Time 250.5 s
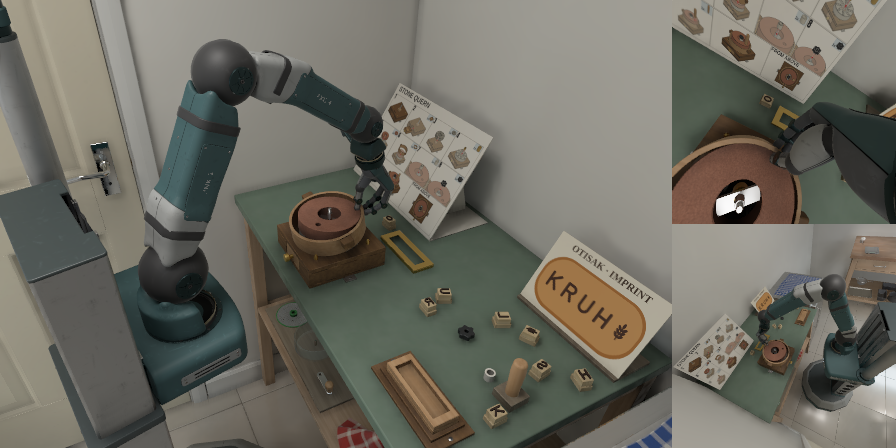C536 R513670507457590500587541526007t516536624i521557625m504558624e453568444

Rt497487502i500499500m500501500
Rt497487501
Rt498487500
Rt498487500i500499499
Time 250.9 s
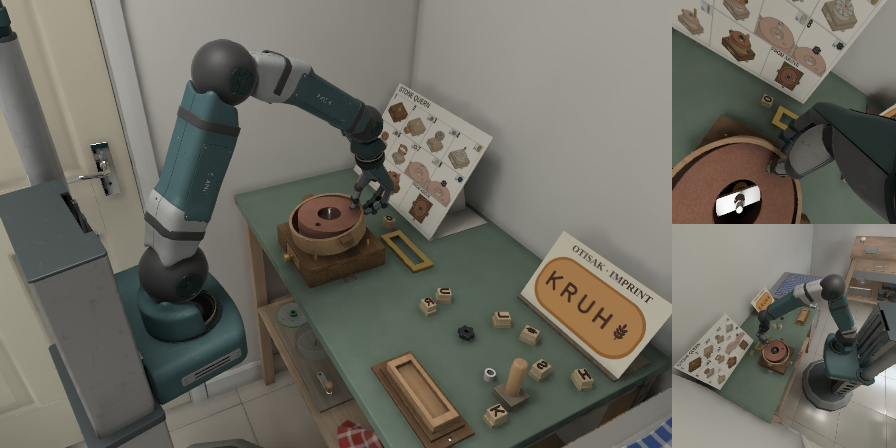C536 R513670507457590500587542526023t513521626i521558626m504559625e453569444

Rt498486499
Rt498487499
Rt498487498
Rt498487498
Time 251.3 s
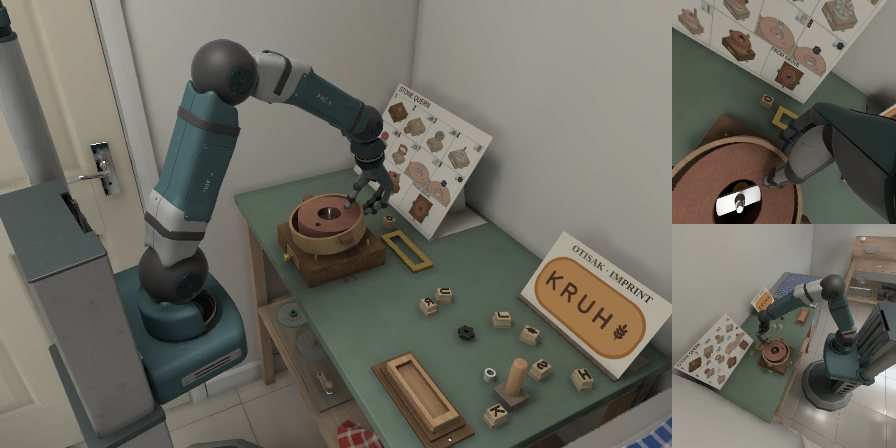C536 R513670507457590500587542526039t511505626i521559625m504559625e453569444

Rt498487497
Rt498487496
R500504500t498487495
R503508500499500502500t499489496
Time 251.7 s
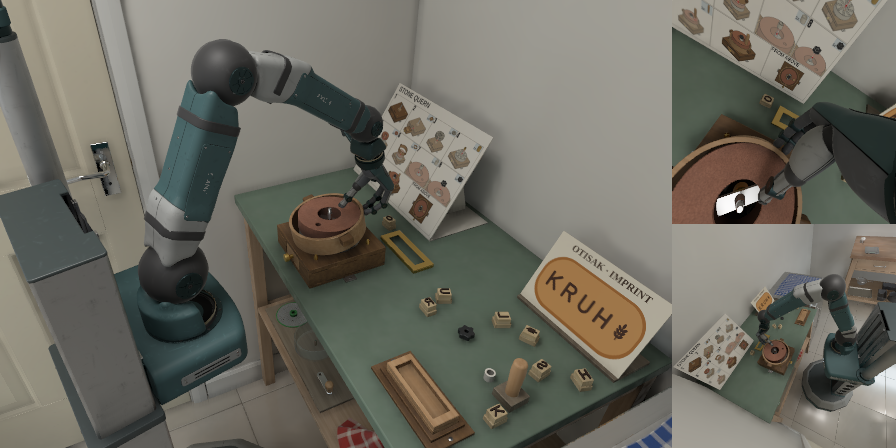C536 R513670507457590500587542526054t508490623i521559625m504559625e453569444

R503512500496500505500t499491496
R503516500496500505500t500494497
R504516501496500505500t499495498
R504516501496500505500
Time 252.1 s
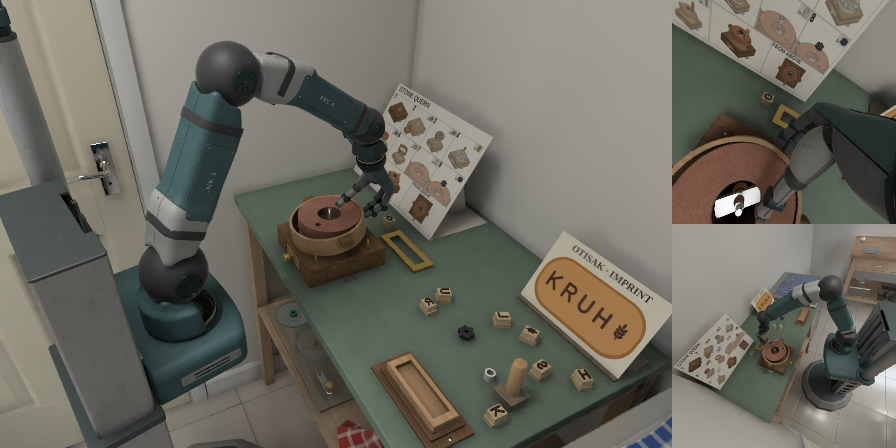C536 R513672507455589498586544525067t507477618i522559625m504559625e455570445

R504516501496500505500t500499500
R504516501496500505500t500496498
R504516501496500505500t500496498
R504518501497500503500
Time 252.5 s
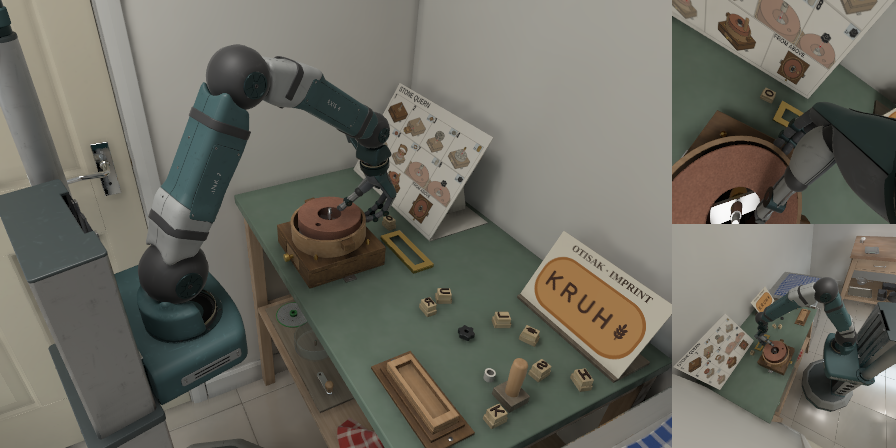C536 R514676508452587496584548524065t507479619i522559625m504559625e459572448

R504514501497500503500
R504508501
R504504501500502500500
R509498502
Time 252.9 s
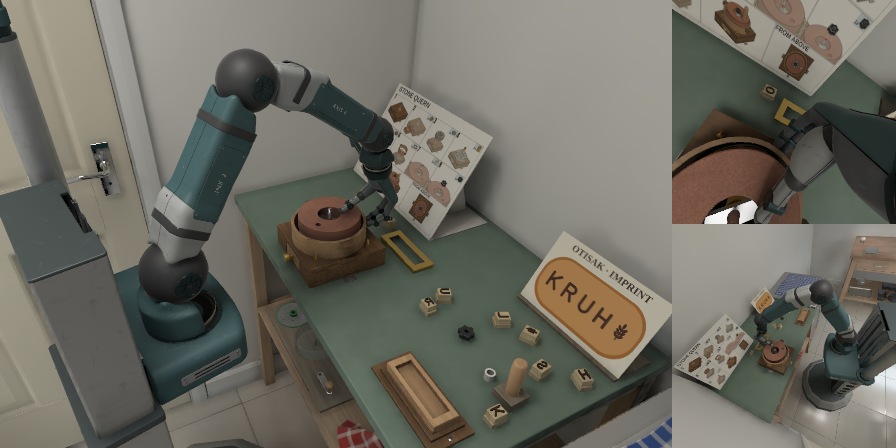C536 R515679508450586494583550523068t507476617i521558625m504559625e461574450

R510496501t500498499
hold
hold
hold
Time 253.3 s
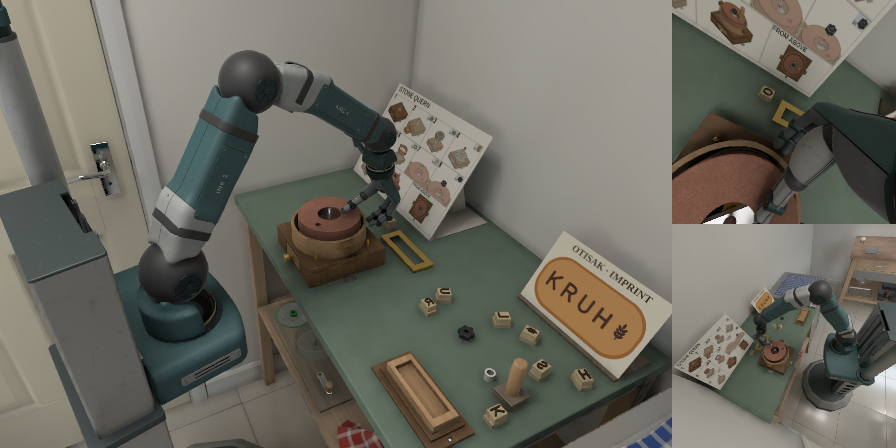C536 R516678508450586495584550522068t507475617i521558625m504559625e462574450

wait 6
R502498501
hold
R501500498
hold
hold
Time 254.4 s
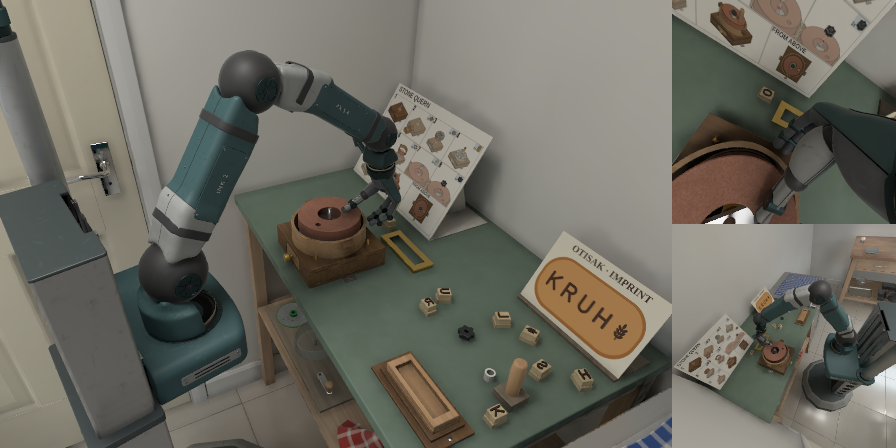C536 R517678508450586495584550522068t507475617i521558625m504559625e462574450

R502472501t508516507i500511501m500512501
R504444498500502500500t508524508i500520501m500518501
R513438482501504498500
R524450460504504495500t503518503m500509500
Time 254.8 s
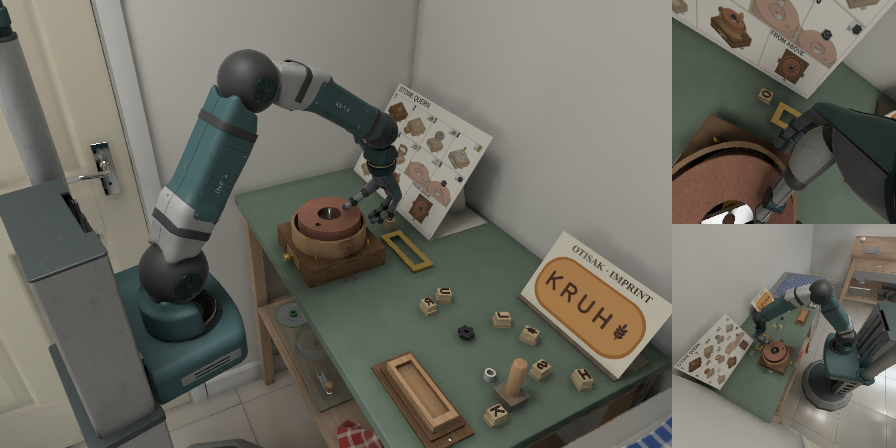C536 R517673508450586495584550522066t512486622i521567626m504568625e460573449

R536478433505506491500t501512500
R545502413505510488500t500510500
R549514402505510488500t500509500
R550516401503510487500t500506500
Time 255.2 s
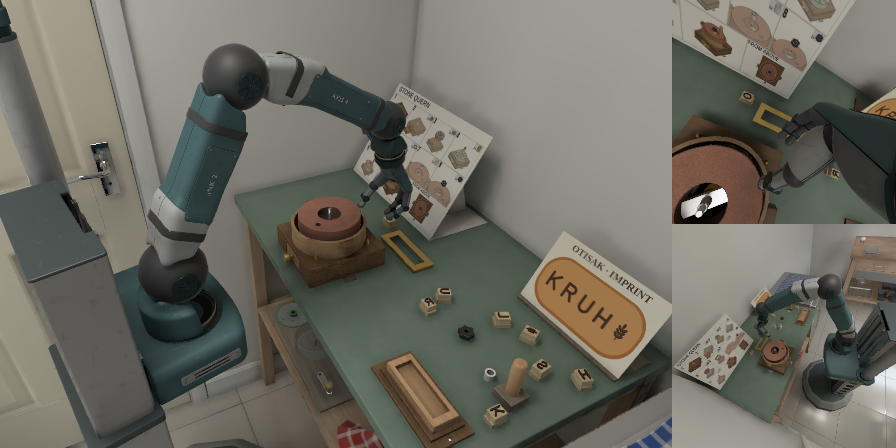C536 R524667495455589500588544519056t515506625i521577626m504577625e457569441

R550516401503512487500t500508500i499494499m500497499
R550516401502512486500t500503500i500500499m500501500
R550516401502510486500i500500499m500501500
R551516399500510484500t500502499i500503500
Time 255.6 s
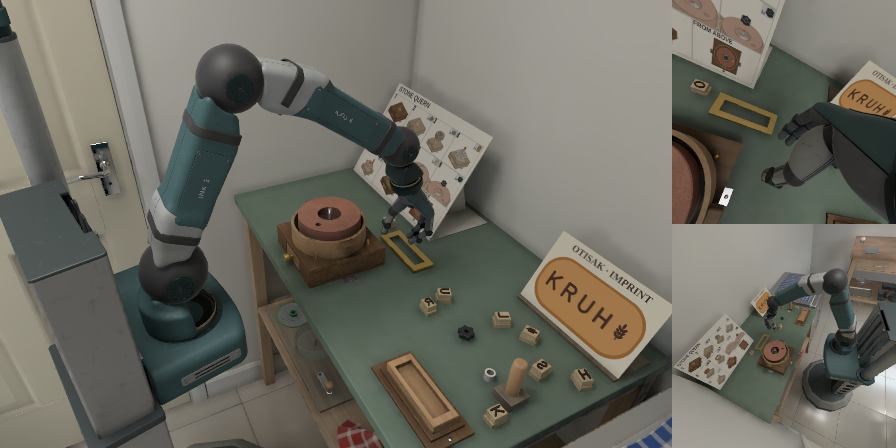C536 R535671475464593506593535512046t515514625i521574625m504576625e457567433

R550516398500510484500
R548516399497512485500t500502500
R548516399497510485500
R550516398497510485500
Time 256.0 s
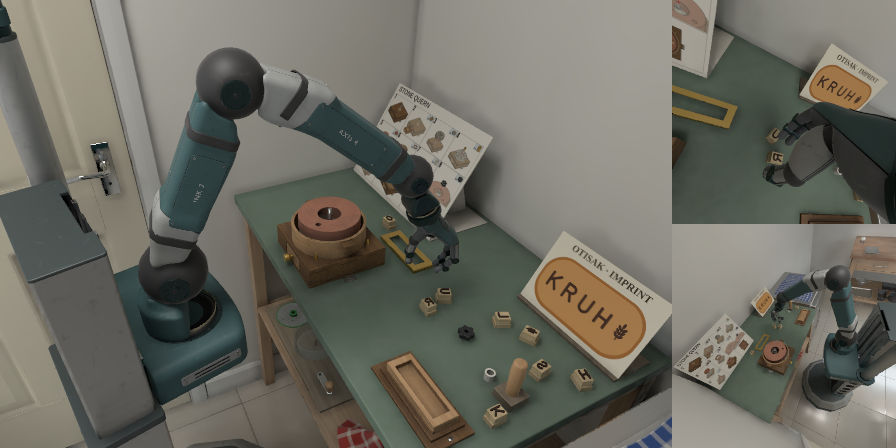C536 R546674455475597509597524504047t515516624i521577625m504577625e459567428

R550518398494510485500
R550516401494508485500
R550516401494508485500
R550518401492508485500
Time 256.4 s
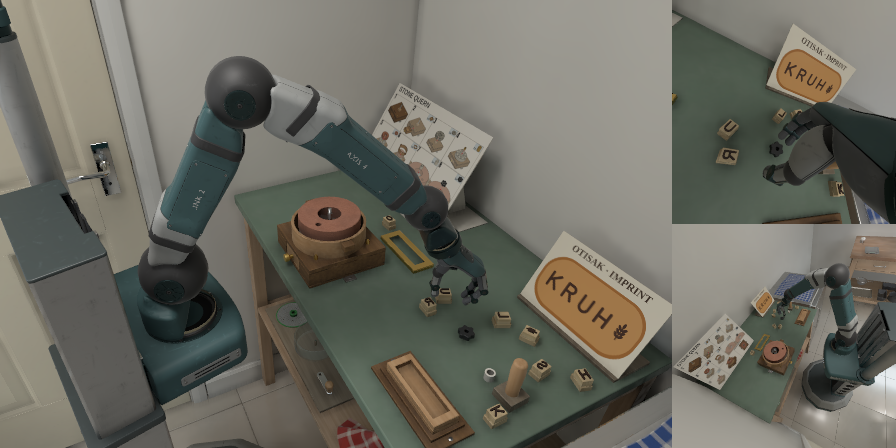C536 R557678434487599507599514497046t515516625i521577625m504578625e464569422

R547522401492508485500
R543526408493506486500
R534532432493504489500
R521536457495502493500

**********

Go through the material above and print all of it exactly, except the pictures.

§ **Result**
Time 250.5 s
C536 R513670507457590500587541526007t516536624i521557625m504558624e453568444

Rt497487502i500499500m500501500
Rt497487501
Rt498487500
Rt498487500i500499499
Time 250.9 s
C536 R513670507457590500587542526023t513521626i521558626m504559625e453569444

Rt498486499
Rt498487499
Rt498487498
Rt498487498
Time 251.3 s
C536 R513670507457590500587542526039t511505626i521559625m504559625e453569444

Rt498487497
Rt498487496
R500504500t498487495
R503508500499500502500t499489496
Time 251.7 s
C536 R513670507457590500587542526054t508490623i521559625m504559625e453569444

R503512500496500505500t499491496
R503516500496500505500t500494497
R504516501496500505500t499495498
R504516501496500505500
Time 252.1 s
C536 R513672507455589498586544525067t507477618i522559625m504559625e455570445

R504516501496500505500t500499500
R504516501496500505500t500496498
R504516501496500505500t500496498
R504518501497500503500
Time 252.5 s
C536 R514676508452587496584548524065t507479619i522559625m504559625e459572448

R504514501497500503500
R504508501
R504504501500502500500
R509498502
Time 252.9 s
C536 R515679508450586494583550523068t507476617i521558625m504559625e461574450

R510496501t500498499
hold
hold
hold
Time 253.3 s
C536 R516678508450586495584550522068t507475617i521558625m504559625e462574450

wait 6
R502498501
hold
R501500498
hold
hold
Time 254.4 s
C536 R517678508450586495584550522068t507475617i521558625m504559625e462574450

R502472501t508516507i500511501m500512501
R504444498500502500500t508524508i500520501m500518501
R513438482501504498500
R524450460504504495500t503518503m500509500
Time 254.8 s
C536 R517673508450586495584550522066t512486622i521567626m504568625e460573449

R536478433505506491500t501512500
R545502413505510488500t500510500
R549514402505510488500t500509500
R550516401503510487500t500506500
Time 255.2 s
C536 R524667495455589500588544519056t515506625i521577626m504577625e457569441

R550516401503512487500t500508500i499494499m500497499
R550516401502512486500t500503500i500500499m500501500
R550516401502510486500i500500499m500501500
R551516399500510484500t500502499i500503500
Time 255.6 s
C536 R535671475464593506593535512046t515514625i521574625m504576625e457567433

R550516398500510484500
R548516399497512485500t500502500
R548516399497510485500
R550516398497510485500
Time 256.0 s
C536 R546674455475597509597524504047t515516624i521577625m504577625e459567428

R550518398494510485500
R550516401494508485500
R550516401494508485500
R550518401492508485500
Time 256.4 s
C536 R557678434487599507599514497046t515516625i521577625m504578625e464569422

R547522401492508485500
R543526408493506486500
R534532432493504489500
R521536457495502493500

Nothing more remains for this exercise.